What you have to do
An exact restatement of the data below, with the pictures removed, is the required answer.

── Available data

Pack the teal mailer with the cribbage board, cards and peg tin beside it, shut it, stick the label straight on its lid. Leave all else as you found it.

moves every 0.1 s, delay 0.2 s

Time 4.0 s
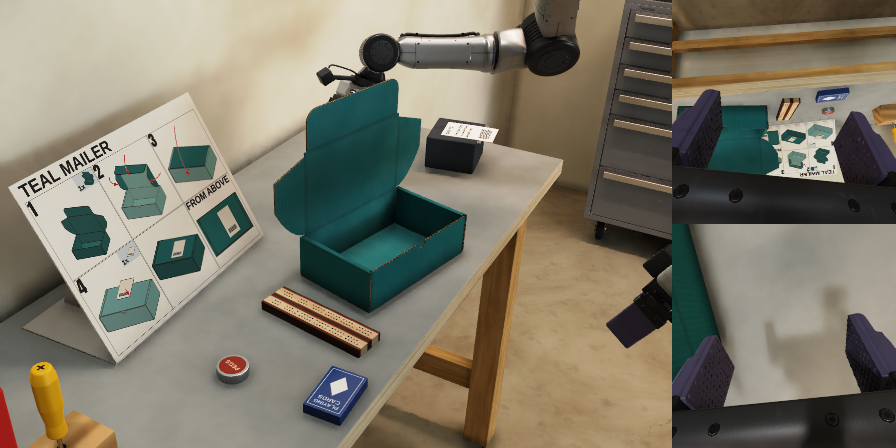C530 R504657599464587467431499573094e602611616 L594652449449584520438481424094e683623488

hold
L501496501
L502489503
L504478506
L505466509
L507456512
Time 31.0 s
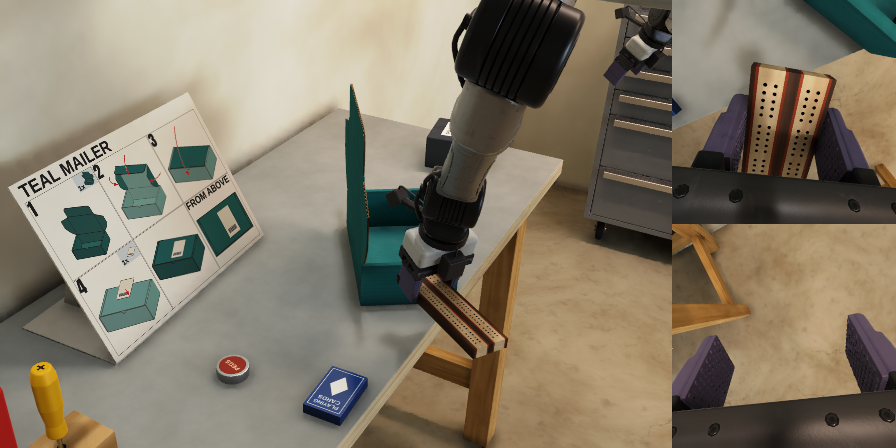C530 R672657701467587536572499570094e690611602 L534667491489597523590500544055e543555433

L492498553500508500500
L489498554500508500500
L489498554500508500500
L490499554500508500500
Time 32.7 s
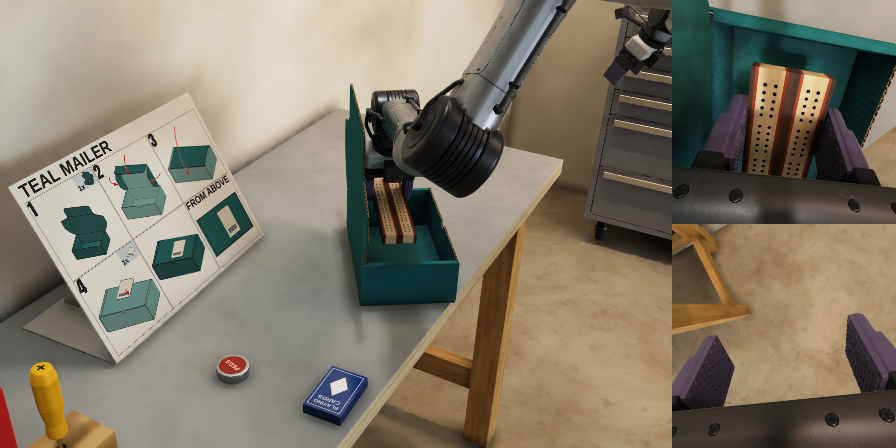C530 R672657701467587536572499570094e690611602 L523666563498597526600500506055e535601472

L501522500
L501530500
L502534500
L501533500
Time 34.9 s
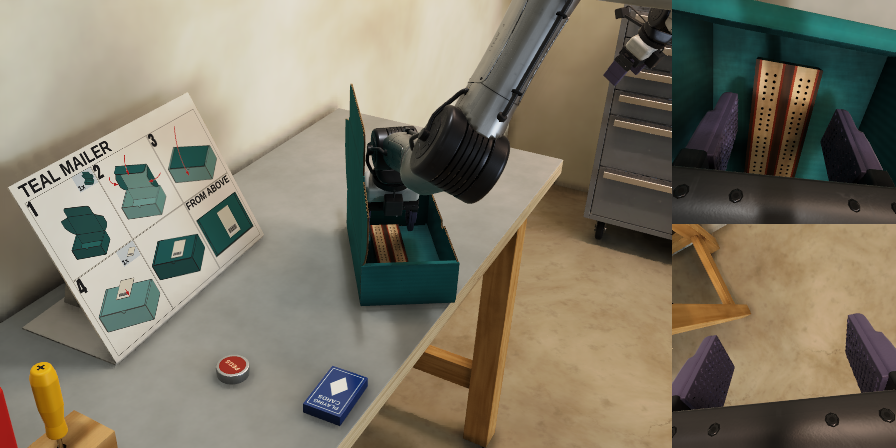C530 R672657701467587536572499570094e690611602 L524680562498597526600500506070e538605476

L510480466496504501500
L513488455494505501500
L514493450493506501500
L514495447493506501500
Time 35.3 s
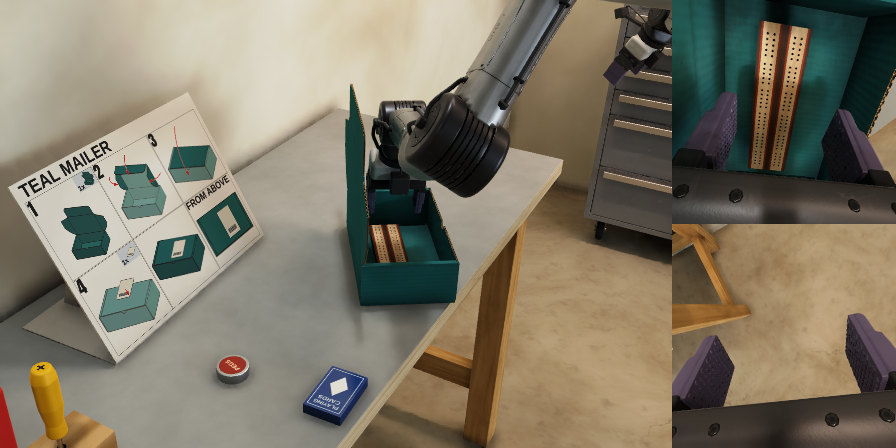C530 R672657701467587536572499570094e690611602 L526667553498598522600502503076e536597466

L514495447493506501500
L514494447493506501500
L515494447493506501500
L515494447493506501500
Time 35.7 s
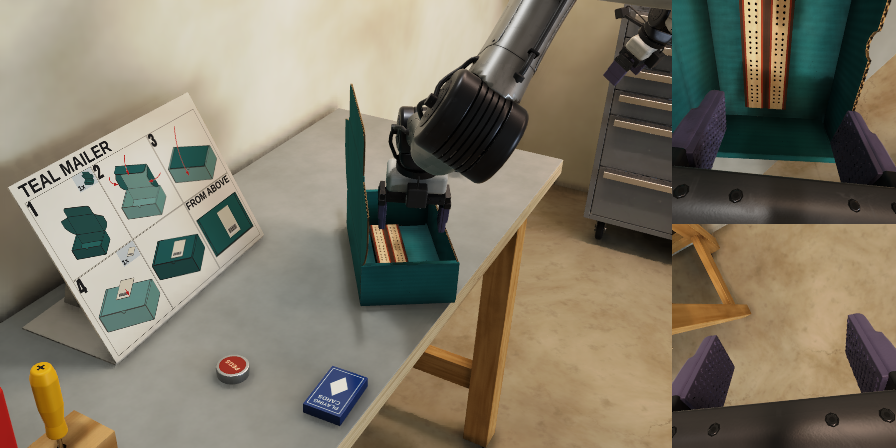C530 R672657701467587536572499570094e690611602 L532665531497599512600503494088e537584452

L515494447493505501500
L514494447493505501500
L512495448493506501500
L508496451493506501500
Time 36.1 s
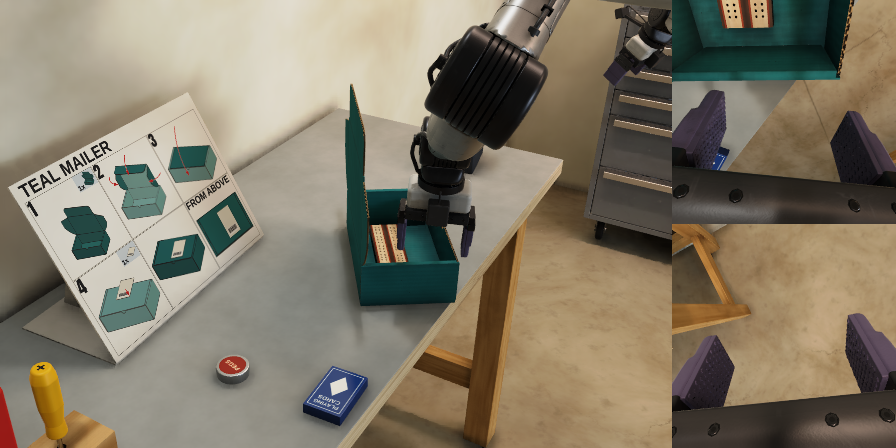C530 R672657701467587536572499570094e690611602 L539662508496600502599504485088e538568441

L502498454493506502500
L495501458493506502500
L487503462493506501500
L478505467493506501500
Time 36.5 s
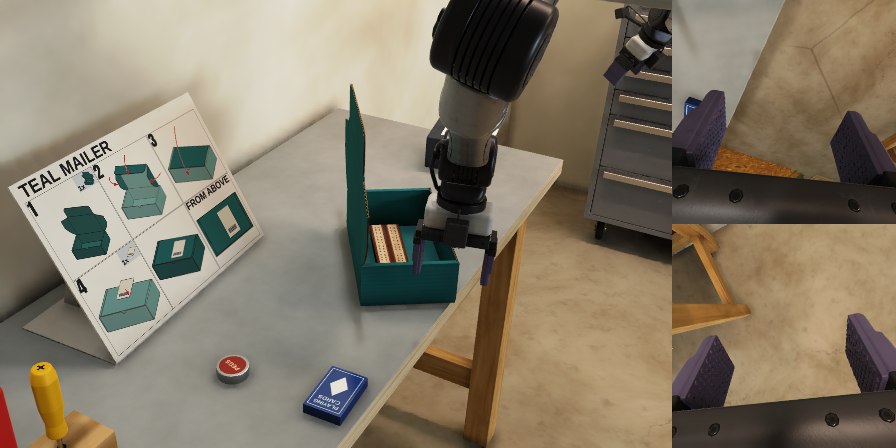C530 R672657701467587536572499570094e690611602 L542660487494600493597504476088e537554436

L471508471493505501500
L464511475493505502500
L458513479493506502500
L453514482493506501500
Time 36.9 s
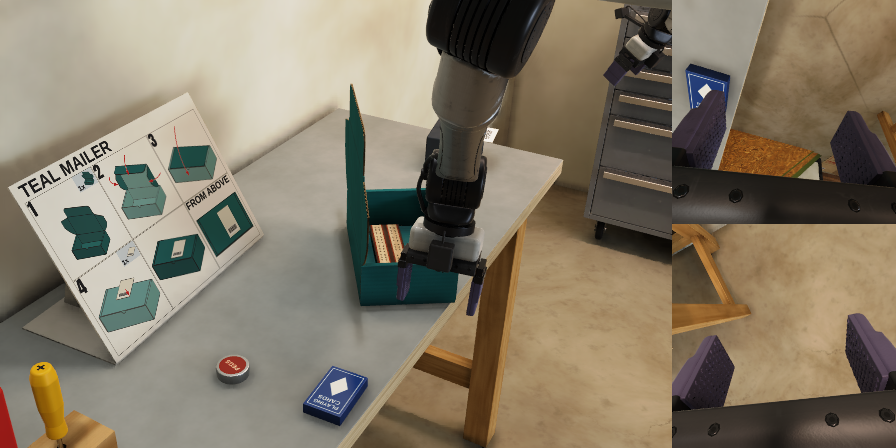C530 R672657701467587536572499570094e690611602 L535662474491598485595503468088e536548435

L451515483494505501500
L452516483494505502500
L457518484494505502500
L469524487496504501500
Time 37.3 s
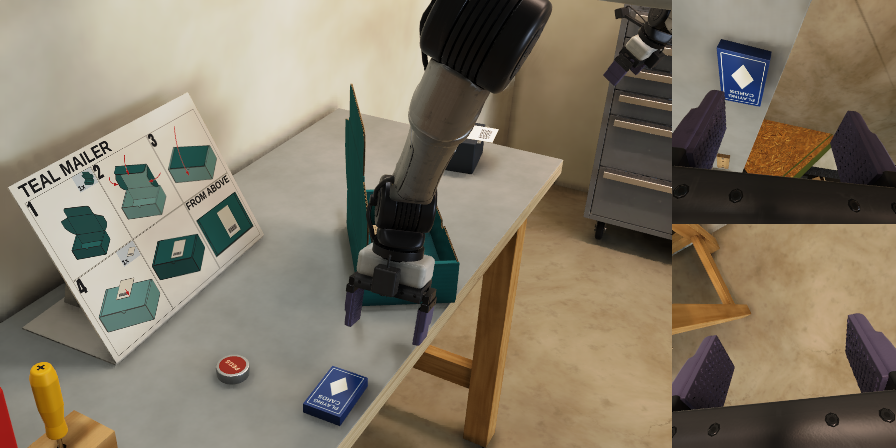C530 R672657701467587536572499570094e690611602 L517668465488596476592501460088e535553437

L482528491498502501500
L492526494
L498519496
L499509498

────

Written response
Pack the teal mailer with the cribbage board, cards and peg tin beside it, shut it, stick the label straight on its lid. Leave all else as you found it.

moves every 0.1 s, delay 0.2 s

Time 4.0 s
C530 R504657599464587467431499573094e602611616 L594652449449584520438481424094e683623488

hold
L501496501
L502489503
L504478506
L505466509
L507456512
Time 31.0 s
C530 R672657701467587536572499570094e690611602 L534667491489597523590500544055e543555433

L492498553500508500500
L489498554500508500500
L489498554500508500500
L490499554500508500500
Time 32.7 s
C530 R672657701467587536572499570094e690611602 L523666563498597526600500506055e535601472

L501522500
L501530500
L502534500
L501533500
Time 34.9 s
C530 R672657701467587536572499570094e690611602 L524680562498597526600500506070e538605476

L510480466496504501500
L513488455494505501500
L514493450493506501500
L514495447493506501500
Time 35.3 s
C530 R672657701467587536572499570094e690611602 L526667553498598522600502503076e536597466

L514495447493506501500
L514494447493506501500
L515494447493506501500
L515494447493506501500
Time 35.7 s
C530 R672657701467587536572499570094e690611602 L532665531497599512600503494088e537584452

L515494447493505501500
L514494447493505501500
L512495448493506501500
L508496451493506501500
Time 36.1 s
C530 R672657701467587536572499570094e690611602 L539662508496600502599504485088e538568441

L502498454493506502500
L495501458493506502500
L487503462493506501500
L478505467493506501500
Time 36.5 s
C530 R672657701467587536572499570094e690611602 L542660487494600493597504476088e537554436

L471508471493505501500
L464511475493505502500
L458513479493506502500
L453514482493506501500
Time 36.9 s
C530 R672657701467587536572499570094e690611602 L535662474491598485595503468088e536548435

L451515483494505501500
L452516483494505502500
L457518484494505502500
L469524487496504501500
Time 37.3 s
C530 R672657701467587536572499570094e690611602 L517668465488596476592501460088e535553437

L482528491498502501500
L492526494
L498519496
L499509498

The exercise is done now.